Yeah, I know, I have to love this one since she’s related to me.  I’ve always had coaches tell me how ‘coachable’ Ellen is, but I’d never experienced it first hand until I got to coach her.  Of course I road her a bit harder since she’s my kid, but she performed well.  When I told my sprinting groups that were a mix of 6th-11th graders to sprint hard, but not leave the next ladder without all their team mates on the line, she was the only one in her group that kept encouraging one of the younger boys that was being a full blown turd.  The rest of her group ran ahead not wanting to deal with him.  But, that little guy didn’t quit and Ellen stayed behind with him until they finished.  Ellen has an unusual amount of compassion for people and more patience than is necessary in most situations.  She’s the girl you want on your team because she won’t cause problems, she does what is asked of her and she encourages everyone no matter what their skill level.  You won’t find her being bossy or judgmental and Ellen is the type that once the competition is over she’s ready to move forward win or lose, she doesn’t dwell on it.  She was my little shadow the entire season, I couldn’t shake her, but I was glad for her company and she quietly encouraged me as well.

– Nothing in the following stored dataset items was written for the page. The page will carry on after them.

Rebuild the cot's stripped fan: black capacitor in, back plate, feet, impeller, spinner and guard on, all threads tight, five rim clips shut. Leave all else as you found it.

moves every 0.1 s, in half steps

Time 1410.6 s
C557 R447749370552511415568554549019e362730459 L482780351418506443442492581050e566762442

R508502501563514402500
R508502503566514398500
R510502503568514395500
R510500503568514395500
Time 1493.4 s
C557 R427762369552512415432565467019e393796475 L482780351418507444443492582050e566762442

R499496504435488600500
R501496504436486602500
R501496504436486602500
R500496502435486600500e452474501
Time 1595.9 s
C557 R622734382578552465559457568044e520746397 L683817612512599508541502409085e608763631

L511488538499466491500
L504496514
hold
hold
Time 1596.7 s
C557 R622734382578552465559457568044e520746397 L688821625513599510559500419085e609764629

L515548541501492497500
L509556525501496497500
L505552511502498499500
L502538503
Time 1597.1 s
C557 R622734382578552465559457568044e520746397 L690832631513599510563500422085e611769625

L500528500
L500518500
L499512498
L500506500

This is such a small sampling of the team, there are so many more kids that I could brag on, but I don’t have their photos and it would be a monster long post.  I mostly worked with the varsity group, but all forty of those kids stole my heart, even the little stinkers that I had to get after more than once.  I see them at school now and some of them have asked me if I’m going to coach again this year, a few still call me Coach.  I smile and say, “No, I don’t think so.”  But, I don’t know if they’re asking me because they want me to stay or not…they never say they want me to coach or liked me coaching.  I think some of them are relieved that I won’t be returning.  I’m really not much of a coach.  Facilitator yes, coach…not so much.  I’m happy to hand the reigns over to a person more qualified than myself, but I can’t hand over the love that I have for those kids.